Background
Approximately 30 million people worldwide consume new psychoactive substances (NPS), creating a serious public health issue due to their toxicity and potency. Drug-induced liver injury is the leading cause of liver disease, responsible for 4% of global deaths each year.
Content
A systematic literature search revealed 64 case reports, in vitro and in vivo studies on NPS hepatotoxicity. Maximum elevated concentrations of aspartate aminotransferase (136 to 15 632 U/L), alanine transaminase (121.5 to 9162 U/L), total bilirubin (0.7 to 702 mg/dL; 0.04 to 39.03 mmol/L), direct (0.2–15.1 mg/dL; 0.01–0.84 mmol/L) and indirect (5.3 mg/dL; 0.29 mmol/L) bilirubin, alkaline phosphatase (79–260 U/L), and gamma-glutamyltransferase (260 U/L) were observed as biochemical markers of liver damage, with acute and fulminant liver failure the major toxic effects described in the NPS case reports. In vitro laboratory studies and subsequent in vivo NPS exposure studies on rats and mice provide data on potential mechanisms of toxicity. Oxidative stress, plasma membrane stability, and cellular energy changes led to apoptosis and cell death.
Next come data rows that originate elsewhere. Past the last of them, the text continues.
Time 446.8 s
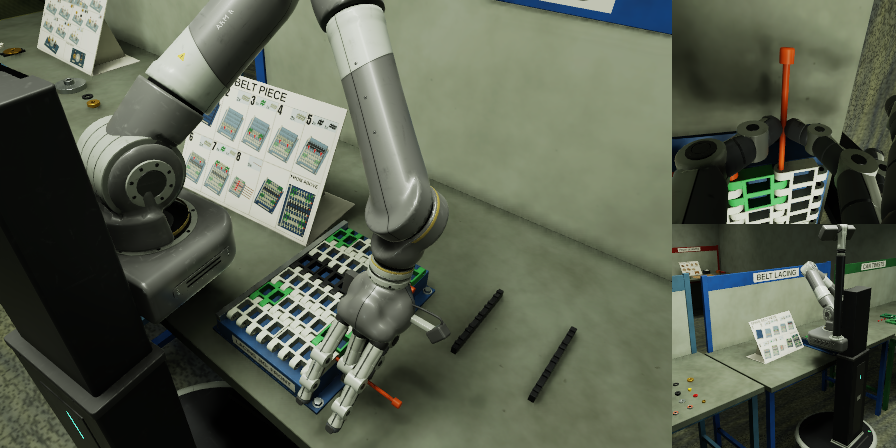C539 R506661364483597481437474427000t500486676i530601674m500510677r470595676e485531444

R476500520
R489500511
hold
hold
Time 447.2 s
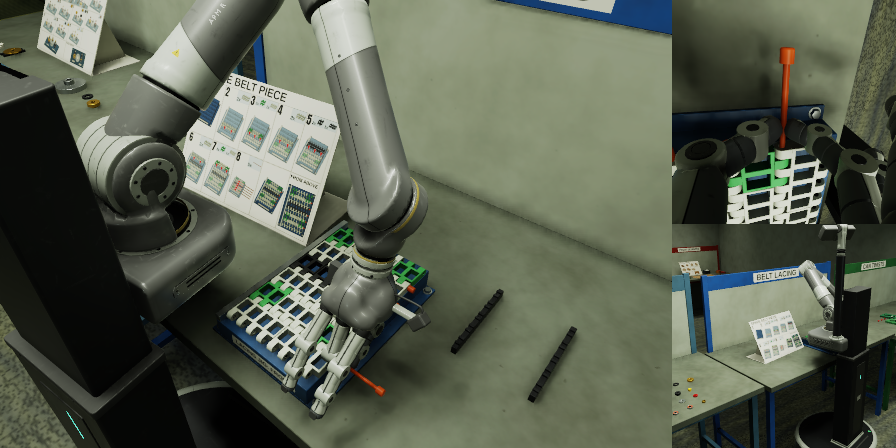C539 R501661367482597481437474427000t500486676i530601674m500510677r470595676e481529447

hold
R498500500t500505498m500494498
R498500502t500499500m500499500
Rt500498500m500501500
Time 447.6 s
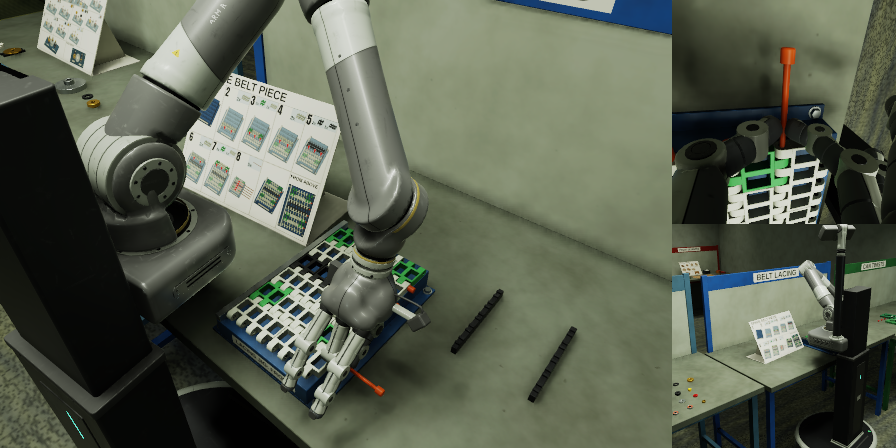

Experimental studies of human liver microsome incubation with synthetic NPS, with and without specific cytochrome P450 inhibitors, highlighted specific enzyme inhibitions and potential drug–drug interactions leading to hepatotoxicity.
Summary
Mild to severe hepatotoxic effects following synthetic NPS exposure were described in case reports. In diagnosing the etiology of liver damage, synthetic NPS exposure should be considered as part of the differential diagnosis. Identification of NPS toxicity is important for educating patients on the dangers of NPS consumption and to suggest promising treatments for observed hepatotoxicity.